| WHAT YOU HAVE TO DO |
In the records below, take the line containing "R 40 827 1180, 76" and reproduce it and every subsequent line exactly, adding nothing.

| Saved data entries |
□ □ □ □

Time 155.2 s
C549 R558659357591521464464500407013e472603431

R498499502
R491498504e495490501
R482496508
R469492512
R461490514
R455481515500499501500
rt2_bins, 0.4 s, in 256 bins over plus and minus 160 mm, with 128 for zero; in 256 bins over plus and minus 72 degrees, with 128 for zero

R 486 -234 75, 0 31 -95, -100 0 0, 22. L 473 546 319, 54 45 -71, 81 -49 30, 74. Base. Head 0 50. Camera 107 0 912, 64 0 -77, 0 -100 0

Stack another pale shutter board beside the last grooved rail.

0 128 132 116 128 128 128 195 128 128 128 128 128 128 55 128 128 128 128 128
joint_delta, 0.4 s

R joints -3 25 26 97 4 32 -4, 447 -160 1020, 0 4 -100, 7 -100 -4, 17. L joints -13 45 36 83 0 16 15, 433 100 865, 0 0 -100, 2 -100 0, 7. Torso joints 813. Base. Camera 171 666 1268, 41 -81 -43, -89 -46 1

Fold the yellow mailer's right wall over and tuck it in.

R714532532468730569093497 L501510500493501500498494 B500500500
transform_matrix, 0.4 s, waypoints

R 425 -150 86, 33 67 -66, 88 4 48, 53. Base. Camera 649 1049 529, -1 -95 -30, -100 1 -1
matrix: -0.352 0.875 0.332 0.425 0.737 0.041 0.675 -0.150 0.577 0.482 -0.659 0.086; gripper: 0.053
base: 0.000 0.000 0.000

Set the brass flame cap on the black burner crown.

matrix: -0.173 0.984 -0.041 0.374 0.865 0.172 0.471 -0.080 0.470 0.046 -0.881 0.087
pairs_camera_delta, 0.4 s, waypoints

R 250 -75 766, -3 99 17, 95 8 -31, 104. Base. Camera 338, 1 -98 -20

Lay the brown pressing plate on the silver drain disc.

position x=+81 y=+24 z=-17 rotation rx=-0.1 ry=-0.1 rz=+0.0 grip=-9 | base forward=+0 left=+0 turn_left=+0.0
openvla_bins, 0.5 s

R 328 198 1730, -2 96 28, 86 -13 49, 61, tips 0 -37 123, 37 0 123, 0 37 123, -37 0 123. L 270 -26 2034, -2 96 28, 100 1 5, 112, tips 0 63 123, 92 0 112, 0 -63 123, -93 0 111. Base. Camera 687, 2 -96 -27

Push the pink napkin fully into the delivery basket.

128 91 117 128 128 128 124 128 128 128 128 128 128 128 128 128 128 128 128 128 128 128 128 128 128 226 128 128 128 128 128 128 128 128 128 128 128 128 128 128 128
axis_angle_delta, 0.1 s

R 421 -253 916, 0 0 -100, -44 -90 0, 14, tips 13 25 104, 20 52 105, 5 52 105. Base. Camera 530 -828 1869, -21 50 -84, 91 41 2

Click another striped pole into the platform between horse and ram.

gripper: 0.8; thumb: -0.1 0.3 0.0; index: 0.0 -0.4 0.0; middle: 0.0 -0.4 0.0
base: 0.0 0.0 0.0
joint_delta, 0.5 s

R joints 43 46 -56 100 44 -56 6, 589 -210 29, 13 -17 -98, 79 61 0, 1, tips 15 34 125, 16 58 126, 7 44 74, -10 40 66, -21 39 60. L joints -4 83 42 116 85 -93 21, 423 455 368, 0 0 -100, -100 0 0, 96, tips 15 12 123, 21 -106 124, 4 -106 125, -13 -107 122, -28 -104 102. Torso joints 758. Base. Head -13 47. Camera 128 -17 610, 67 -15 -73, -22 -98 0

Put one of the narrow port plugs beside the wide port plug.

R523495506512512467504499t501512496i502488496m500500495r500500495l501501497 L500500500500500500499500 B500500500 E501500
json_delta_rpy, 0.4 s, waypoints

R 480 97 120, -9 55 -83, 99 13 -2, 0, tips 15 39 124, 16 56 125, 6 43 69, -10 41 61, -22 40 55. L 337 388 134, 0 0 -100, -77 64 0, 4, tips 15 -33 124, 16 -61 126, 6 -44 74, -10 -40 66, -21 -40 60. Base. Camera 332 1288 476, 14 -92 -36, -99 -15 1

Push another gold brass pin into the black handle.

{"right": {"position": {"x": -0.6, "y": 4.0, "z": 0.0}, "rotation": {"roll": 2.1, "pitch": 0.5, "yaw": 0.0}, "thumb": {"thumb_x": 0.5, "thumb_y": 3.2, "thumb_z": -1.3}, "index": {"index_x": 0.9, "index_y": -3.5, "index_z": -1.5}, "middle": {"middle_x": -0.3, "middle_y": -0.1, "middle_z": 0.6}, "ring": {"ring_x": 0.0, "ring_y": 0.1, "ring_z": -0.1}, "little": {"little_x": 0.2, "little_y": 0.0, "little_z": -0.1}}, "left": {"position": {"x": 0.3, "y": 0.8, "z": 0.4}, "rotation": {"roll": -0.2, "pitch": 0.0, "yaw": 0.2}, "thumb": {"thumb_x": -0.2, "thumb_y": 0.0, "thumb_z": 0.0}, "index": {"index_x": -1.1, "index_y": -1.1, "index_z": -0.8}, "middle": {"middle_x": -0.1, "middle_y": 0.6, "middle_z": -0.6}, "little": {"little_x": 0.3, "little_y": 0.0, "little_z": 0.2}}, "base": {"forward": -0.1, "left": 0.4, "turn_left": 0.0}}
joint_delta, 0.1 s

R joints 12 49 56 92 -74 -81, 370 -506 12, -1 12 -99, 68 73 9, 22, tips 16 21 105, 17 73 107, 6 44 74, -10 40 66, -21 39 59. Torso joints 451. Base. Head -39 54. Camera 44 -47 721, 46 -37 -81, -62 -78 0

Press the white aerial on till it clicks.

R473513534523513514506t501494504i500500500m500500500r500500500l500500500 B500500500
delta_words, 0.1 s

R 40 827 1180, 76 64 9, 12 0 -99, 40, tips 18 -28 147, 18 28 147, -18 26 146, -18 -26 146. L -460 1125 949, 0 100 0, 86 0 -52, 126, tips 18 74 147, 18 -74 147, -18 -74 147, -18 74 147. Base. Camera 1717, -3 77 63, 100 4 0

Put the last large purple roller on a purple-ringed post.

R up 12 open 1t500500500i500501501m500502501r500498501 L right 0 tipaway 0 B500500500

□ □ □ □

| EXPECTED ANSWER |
R 40 827 1180, 76 64 9, 12 0 -99, 40, tips 18 -28 147, 18 28 147, -18 26 146, -18 -26 146. L -460 1125 949, 0 100 0, 86 0 -52, 126, tips 18 74 147, 18 -74 147, -18 -74 147, -18 74 147. Base. Camera 1717, -3 77 63, 100 4 0

Put the last large purple roller on a purple-ringed post.

R up 12 open 1t500500500i500501501m500502501r500498501 L right 0 tipaway 0 B500500500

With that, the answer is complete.